それならば、平均でイエローストーンのグリズリーの2倍の体格を有するコディアック等のアラスカヒグマならバイソンに対して優勢になると考えても不合理ではない。

また、ヒグマの最大級は700kg級で、バイソンの1000kg級にそれほど引けを取らない(雄グリズリー約195kg対雄バイソン約600-1000kgの比率とは比較にならない)。

最大級vs最大級で、(身体構造上、体の動きが制限される事が多い)草食獣が腕や牙を駆使する巨大な肉食動物を相手に勝ち越せるだろうか。

(その他の関連資料)

www.nps.gov

Wolves and grizzly bears can kill adult bison, but predation has little effect on the bison population.

オオカミとグリズリーは大人のバイソンを殺せるが、バイソンの個体数に殆ど影響は無い。

(バイソンに関する詳細なデータ)

www.wildlifecollisions.ca.pdf

A few circumstances have suggested occasional predation by the grizzly bear (Ursus arctos) on bison calves and adults in Yellowstone National Park, Wyoming (McHugh 1958; Meagher 1973).

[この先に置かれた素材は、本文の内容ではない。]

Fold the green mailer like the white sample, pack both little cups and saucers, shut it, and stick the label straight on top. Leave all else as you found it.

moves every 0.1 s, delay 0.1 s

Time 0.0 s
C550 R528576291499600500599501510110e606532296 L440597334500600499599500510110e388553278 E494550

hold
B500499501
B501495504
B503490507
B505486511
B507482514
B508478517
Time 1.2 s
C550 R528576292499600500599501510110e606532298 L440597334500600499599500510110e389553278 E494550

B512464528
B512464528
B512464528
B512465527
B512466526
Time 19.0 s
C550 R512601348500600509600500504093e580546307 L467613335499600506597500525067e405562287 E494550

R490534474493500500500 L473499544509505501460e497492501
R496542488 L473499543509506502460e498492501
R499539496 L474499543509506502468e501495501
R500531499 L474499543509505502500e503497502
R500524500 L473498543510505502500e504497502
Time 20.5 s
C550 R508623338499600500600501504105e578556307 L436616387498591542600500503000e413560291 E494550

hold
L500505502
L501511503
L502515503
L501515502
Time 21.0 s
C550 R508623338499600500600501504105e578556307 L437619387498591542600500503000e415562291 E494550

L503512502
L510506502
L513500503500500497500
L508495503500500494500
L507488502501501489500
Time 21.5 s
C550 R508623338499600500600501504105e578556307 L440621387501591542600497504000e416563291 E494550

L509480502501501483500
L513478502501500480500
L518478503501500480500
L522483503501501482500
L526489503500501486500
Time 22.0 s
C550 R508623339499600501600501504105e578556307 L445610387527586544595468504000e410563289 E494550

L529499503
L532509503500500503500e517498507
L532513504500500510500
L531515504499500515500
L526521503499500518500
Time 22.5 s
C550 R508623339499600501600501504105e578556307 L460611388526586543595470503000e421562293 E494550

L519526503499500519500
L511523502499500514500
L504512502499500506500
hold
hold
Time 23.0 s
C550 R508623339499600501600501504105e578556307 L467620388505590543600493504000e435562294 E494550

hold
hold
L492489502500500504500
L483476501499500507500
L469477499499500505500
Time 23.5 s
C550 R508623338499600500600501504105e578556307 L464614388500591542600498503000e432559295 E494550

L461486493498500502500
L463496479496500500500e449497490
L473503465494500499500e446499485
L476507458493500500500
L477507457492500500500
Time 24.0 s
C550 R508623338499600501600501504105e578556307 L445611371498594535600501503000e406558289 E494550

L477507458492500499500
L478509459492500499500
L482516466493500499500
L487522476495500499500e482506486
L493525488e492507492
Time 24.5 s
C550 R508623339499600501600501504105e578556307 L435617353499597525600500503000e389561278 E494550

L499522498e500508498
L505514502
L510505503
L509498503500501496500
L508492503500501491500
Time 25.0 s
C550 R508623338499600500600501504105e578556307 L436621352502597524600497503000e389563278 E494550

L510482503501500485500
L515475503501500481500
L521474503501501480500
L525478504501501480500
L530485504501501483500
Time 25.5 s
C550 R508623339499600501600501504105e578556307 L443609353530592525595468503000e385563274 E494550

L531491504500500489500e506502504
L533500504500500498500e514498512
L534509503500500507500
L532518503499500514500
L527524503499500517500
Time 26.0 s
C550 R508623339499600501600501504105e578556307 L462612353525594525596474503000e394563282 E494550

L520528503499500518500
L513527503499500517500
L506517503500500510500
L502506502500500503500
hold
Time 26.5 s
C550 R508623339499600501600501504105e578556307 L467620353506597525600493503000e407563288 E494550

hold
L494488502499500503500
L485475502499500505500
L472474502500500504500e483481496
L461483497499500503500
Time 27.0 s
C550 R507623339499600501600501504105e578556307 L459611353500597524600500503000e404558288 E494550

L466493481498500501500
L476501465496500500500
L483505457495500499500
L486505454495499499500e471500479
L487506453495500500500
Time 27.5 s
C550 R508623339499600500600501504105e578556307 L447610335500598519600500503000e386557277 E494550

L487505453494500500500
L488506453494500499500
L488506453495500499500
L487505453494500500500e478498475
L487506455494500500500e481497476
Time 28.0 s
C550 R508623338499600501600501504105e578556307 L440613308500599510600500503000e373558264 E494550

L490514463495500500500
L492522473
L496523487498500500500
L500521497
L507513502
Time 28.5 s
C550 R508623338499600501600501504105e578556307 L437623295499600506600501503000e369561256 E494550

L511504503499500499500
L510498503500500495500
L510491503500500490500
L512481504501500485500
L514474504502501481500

イエローストーンでグリズリーが子供のバイソンと大人のバイソンをたまに捕食している事を示唆する少数の状況証拠が有ります。

On occasion, bison prove too large an adversary for grizzly bears and may kill their would-be predators (McHugh 1972).

時には、バイソンはグリズリーにとってあまりに大き過ぎる相手となるし、捕食しようとする者を殺してしまうかも知れません。

なお、上記の論文によると、北米の複数の地域におけるバイソンの体格データは以下のとおり(複数の論文を引用)。

その中から幾つかの体格データを引用。

『詳細なバイソンの体格データ』

ヒグマとバイソンの戦いの記録_a0326028_13421721.png

※画像は下記論文から引用。

www.wildlifecollisions.ca.pdf

1.大人の雄で全長340cm、尾の長さ43cm、肩の高さ178cm、体重816-998kg(Soper 1964)。

2.大人の雄で全長304-380cm、尾の長さ33-91cm、肩の高さ167-186cm、体重544-907kg(Meagher 1986)。

3.大人の雌で全長213-318cm、尾の長さ30-51cm、肩の高さ152-157cm、体重318-545kg(Meagher 1986)。

4.大人の雄と雌で全長240-390cm、尾の長さ28-39cm、肩の高さ130-180cm、体重360-1090kg(Pattie and Fisher 1999)。

5.雄(7歳以上)で体重750-950kg(Wolff 1998)。

6.大人の雄で体重600-860kg(Rutberg 1984)。

7.大人の雄で全長304-380cm、尾の長さ43-48cm、肩の高さ167-182cm、体重460-720kg(Banfield 1974)。

8.大人の雌で全長213cm、尾の長さ45cm、肩の高さ152cm、体重360-460kg(Banfield 1974)。